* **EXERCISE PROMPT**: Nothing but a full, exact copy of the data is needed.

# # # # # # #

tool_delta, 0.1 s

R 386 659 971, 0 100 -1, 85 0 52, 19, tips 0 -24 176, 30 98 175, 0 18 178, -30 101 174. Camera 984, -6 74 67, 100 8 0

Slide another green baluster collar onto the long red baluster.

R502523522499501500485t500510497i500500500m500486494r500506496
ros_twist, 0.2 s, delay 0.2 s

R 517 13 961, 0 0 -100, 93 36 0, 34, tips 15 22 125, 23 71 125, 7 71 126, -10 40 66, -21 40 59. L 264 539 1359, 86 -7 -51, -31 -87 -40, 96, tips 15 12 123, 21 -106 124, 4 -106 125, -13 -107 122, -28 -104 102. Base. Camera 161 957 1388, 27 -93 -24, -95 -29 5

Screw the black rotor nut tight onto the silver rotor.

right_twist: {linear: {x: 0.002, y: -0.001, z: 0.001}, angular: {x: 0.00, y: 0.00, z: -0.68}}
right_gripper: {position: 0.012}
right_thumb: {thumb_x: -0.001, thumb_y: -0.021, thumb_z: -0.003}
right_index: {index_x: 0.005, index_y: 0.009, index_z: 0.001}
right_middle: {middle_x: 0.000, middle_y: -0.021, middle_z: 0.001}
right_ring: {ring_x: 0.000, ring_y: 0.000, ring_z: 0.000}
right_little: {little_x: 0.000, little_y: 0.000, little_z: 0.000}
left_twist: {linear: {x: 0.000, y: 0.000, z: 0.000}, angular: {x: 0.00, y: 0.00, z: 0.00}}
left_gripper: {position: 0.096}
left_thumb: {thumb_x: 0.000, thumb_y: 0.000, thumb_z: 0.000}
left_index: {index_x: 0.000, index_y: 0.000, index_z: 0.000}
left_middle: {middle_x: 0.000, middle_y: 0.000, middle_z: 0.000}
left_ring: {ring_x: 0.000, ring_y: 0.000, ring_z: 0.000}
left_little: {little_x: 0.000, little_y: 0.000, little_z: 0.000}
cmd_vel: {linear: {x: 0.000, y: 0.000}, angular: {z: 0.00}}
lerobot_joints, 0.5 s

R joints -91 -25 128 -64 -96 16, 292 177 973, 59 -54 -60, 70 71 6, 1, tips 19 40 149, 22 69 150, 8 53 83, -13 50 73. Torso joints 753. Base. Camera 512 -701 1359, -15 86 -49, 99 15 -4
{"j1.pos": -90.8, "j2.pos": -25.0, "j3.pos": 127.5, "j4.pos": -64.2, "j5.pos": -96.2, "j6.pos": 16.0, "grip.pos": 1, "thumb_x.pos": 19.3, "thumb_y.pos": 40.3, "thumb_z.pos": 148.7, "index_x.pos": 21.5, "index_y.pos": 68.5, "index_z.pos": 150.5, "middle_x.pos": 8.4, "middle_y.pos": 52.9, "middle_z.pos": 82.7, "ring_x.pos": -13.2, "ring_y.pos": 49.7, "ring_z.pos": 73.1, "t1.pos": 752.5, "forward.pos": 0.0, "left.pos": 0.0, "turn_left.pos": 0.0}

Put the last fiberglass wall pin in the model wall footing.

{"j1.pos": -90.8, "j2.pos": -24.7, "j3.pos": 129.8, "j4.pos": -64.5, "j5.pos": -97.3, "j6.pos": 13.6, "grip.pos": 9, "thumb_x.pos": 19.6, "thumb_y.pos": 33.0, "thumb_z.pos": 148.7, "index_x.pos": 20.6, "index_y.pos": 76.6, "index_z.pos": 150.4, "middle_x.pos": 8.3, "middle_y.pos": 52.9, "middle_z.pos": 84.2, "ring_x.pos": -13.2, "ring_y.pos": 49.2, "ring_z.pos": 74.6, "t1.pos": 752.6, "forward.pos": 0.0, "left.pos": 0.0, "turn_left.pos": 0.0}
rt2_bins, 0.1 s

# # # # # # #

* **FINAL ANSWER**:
tool_delta, 0.1 s

R 386 659 971, 0 100 -1, 85 0 52, 19, tips 0 -24 176, 30 98 175, 0 18 178, -30 101 174. Camera 984, -6 74 67, 100 8 0

Slide another green baluster collar onto the long red baluster.

R502523522499501500485t500510497i500500500m500486494r500506496
ros_twist, 0.2 s, delay 0.2 s

R 517 13 961, 0 0 -100, 93 36 0, 34, tips 15 22 125, 23 71 125, 7 71 126, -10 40 66, -21 40 59. L 264 539 1359, 86 -7 -51, -31 -87 -40, 96, tips 15 12 123, 21 -106 124, 4 -106 125, -13 -107 122, -28 -104 102. Base. Camera 161 957 1388, 27 -93 -24, -95 -29 5

Screw the black rotor nut tight onto the silver rotor.

right_twist: {linear: {x: 0.002, y: -0.001, z: 0.001}, angular: {x: 0.00, y: 0.00, z: -0.68}}
right_gripper: {position: 0.012}
right_thumb: {thumb_x: -0.001, thumb_y: -0.021, thumb_z: -0.003}
right_index: {index_x: 0.005, index_y: 0.009, index_z: 0.001}
right_middle: {middle_x: 0.000, middle_y: -0.021, middle_z: 0.001}
right_ring: {ring_x: 0.000, ring_y: 0.000, ring_z: 0.000}
right_little: {little_x: 0.000, little_y: 0.000, little_z: 0.000}
left_twist: {linear: {x: 0.000, y: 0.000, z: 0.000}, angular: {x: 0.00, y: 0.00, z: 0.00}}
left_gripper: {position: 0.096}
left_thumb: {thumb_x: 0.000, thumb_y: 0.000, thumb_z: 0.000}
left_index: {index_x: 0.000, index_y: 0.000, index_z: 0.000}
left_middle: {middle_x: 0.000, middle_y: 0.000, middle_z: 0.000}
left_ring: {ring_x: 0.000, ring_y: 0.000, ring_z: 0.000}
left_little: {little_x: 0.000, little_y: 0.000, little_z: 0.000}
cmd_vel: {linear: {x: 0.000, y: 0.000}, angular: {z: 0.00}}
lerobot_joints, 0.5 s

R joints -91 -25 128 -64 -96 16, 292 177 973, 59 -54 -60, 70 71 6, 1, tips 19 40 149, 22 69 150, 8 53 83, -13 50 73. Torso joints 753. Base. Camera 512 -701 1359, -15 86 -49, 99 15 -4
{"j1.pos": -90.8, "j2.pos": -25.0, "j3.pos": 127.5, "j4.pos": -64.2, "j5.pos": -96.2, "j6.pos": 16.0, "grip.pos": 1, "thumb_x.pos": 19.3, "thumb_y.pos": 40.3, "thumb_z.pos": 148.7, "index_x.pos": 21.5, "index_y.pos": 68.5, "index_z.pos": 150.5, "middle_x.pos": 8.4, "middle_y.pos": 52.9, "middle_z.pos": 82.7, "ring_x.pos": -13.2, "ring_y.pos": 49.7, "ring_z.pos": 73.1, "t1.pos": 752.5, "forward.pos": 0.0, "left.pos": 0.0, "turn_left.pos": 0.0}

Put the last fiberglass wall pin in the model wall footing.

{"j1.pos": -90.8, "j2.pos": -24.7, "j3.pos": 129.8, "j4.pos": -64.5, "j5.pos": -97.3, "j6.pos": 13.6, "grip.pos": 9, "thumb_x.pos": 19.6, "thumb_y.pos": 33.0, "thumb_z.pos": 148.7, "index_x.pos": 20.6, "index_y.pos": 76.6, "index_z.pos": 150.4, "middle_x.pos": 8.3, "middle_y.pos": 52.9, "middle_z.pos": 84.2, "ring_x.pos": -13.2, "ring_y.pos": 49.2, "ring_z.pos": 74.6, "t1.pos": 752.6, "forward.pos": 0.0, "left.pos": 0.0, "turn_left.pos": 0.0}
rt2_bins, 0.1 s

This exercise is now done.